Would you like to see a simulation of your breast? It’s quite simple.
Thanks to advances in informatics it is possible to obtain a computerized simulation of the appearance your breast after a breast augmentation procedure: with three simple photos a three-dimensional model of your chest and breast can be produced, on which the implantation of protheses can be digitally simulated.
Is an increase in breast dimensions right for you?
During the visit with your surgeon, explain to him what are your objectives and your expectations for the surgical procedure. The doctor will consider the nature of your breast, will take into consideration your hopes and will ask questions regarding pregnancies and breast diseases.
What happens in a breast augmentation procedure?
A breast augmentation procedure is typically done under general anesthesia. The procedure usually lasts less than two hours. The most widely used technique is an incision in the lower part of the breast near the chest or at the lower part of the areola (the darker area around the nipple). Less frequently the incision is made around the nipple, under the armpit or at the navel. Once the incision has been made, a pocket is created under the breast tissue or under the chest muscle. The implant is then securely positioned in the pocket and the incision is closed using tiny sutures.
What will my convalescence be like after this kind of procedure?

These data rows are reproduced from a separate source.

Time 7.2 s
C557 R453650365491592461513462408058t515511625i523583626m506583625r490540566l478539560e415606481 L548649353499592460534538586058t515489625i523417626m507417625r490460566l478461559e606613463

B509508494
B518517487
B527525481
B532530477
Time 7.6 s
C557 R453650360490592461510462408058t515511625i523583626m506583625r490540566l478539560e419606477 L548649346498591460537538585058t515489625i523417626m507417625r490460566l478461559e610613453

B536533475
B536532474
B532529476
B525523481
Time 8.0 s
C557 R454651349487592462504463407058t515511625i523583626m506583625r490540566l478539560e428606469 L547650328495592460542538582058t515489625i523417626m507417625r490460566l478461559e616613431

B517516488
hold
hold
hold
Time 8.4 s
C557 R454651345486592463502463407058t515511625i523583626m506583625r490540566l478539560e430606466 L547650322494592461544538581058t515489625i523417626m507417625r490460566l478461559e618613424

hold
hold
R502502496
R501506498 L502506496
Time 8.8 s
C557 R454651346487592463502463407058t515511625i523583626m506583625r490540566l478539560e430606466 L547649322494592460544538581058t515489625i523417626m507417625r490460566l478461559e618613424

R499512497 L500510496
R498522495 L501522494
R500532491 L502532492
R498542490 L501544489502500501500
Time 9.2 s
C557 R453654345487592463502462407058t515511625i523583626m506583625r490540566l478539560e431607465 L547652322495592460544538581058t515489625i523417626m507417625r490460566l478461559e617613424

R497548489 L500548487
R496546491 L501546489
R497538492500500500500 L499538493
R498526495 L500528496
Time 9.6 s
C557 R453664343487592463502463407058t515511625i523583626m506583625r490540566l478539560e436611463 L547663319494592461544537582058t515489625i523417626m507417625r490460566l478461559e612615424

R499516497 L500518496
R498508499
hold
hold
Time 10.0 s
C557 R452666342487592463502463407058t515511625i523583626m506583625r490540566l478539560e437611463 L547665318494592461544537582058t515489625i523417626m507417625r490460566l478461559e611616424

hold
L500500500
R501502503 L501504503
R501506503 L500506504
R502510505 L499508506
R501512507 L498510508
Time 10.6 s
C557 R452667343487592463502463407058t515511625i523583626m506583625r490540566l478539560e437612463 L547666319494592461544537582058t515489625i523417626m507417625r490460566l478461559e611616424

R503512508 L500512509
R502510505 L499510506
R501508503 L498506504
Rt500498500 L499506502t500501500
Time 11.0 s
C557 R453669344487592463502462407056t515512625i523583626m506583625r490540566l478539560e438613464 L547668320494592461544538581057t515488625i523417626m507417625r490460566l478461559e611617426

Bedrest is recommended for the first day. You will wear a special bra for about a week. Some patients report feeling bloated, sensitivity and bruising; these symptoms diminish in a few days. All the sutures are removed after 1-2 weeks. The surgeon will advise a program for a return to your normal activity. Many patients return to work one week after the procedure.
Are there various kinds of prostheses?
Yes: the protheses on the market today differ in form and content. The surgeon will explain which one is most suitable for your case. Usually, anatomically shaped silicon gel prostheses are used to give a more natural appearance and consistence to the breast.
Are the protheses that you use safe?
Absolutely yes: The protheses we use are very resistant and it is possible to do all kinds of activities without any restriction. Moreover, among all the studies ever done on breast protheses, there has never been shown any correlation between the implanted protheses and breast diseases. Women with protheses are able to nurse and to complete all radiological and echographic breast imaging procedures without problems.
Breast augmentation is the procedure, which aims to restore volume and to give a lovely form to the breast. Naturally this procedure requires implanting of a prosthesis. Two types of prostheses exist on the market: the prostheses with an anatomical form and those with a round form. The prosthetic quality is the same. Naturally, there is a difference in the form, depending upon the patient’s taste and the surgeon’s advice.
The breast augmentation procedure is usually done under general anasthesia and the prothesis is positioned under the pectoral muscle in what is called a dual plane and access is gained through a mere 4 centimetre incision which can be positioned: at the level of the inframammary fold, at the periareolar level, or in some cases in the axilla. This type of surgical procedure usually requires a 24 hour recovery in day surgery. From the end of the breast augmentation procedure, the patient will wear an elasticized bra which must continue to be worn for about 7-10 days day and night.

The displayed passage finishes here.